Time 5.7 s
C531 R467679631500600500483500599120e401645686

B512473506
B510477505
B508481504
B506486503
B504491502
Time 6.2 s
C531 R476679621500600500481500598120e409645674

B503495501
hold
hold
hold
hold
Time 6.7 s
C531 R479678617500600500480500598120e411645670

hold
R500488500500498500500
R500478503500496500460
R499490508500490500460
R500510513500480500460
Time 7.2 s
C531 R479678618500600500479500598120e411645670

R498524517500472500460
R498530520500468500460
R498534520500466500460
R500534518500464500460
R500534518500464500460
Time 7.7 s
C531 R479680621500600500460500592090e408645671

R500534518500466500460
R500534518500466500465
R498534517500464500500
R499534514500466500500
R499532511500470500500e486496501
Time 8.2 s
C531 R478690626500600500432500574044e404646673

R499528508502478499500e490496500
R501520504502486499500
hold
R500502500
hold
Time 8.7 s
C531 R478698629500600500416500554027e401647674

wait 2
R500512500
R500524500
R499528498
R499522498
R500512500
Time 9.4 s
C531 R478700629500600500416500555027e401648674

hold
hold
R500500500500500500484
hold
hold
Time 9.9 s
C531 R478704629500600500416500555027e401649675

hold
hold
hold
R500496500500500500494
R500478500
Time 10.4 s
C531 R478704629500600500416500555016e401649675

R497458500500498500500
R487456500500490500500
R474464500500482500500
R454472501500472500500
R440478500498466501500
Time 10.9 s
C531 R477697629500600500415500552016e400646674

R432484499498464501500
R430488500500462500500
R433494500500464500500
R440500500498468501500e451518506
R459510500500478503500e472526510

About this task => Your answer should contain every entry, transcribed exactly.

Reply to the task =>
Time 5.7 s
C531 R467679631500600500483500599120e401645686

B512473506
B510477505
B508481504
B506486503
B504491502
Time 6.2 s
C531 R476679621500600500481500598120e409645674

B503495501
hold
hold
hold
hold
Time 6.7 s
C531 R479678617500600500480500598120e411645670

hold
R500488500500498500500
R500478503500496500460
R499490508500490500460
R500510513500480500460
Time 7.2 s
C531 R479678618500600500479500598120e411645670

R498524517500472500460
R498530520500468500460
R498534520500466500460
R500534518500464500460
R500534518500464500460
Time 7.7 s
C531 R479680621500600500460500592090e408645671

R500534518500466500460
R500534518500466500465
R498534517500464500500
R499534514500466500500
R499532511500470500500e486496501
Time 8.2 s
C531 R478690626500600500432500574044e404646673

R499528508502478499500e490496500
R501520504502486499500
hold
R500502500
hold
Time 8.7 s
C531 R478698629500600500416500554027e401647674

wait 2
R500512500
R500524500
R499528498
R499522498
R500512500
Time 9.4 s
C531 R478700629500600500416500555027e401648674

hold
hold
R500500500500500500484
hold
hold
Time 9.9 s
C531 R478704629500600500416500555027e401649675

hold
hold
hold
R500496500500500500494
R500478500
Time 10.4 s
C531 R478704629500600500416500555016e401649675

R497458500500498500500
R487456500500490500500
R474464500500482500500
R454472501500472500500
R440478500498466501500
Time 10.9 s
C531 R477697629500600500415500552016e400646674

R432484499498464501500
R430488500500462500500
R433494500500464500500
R440500500498468501500e451518506
R459510500500478503500e472526510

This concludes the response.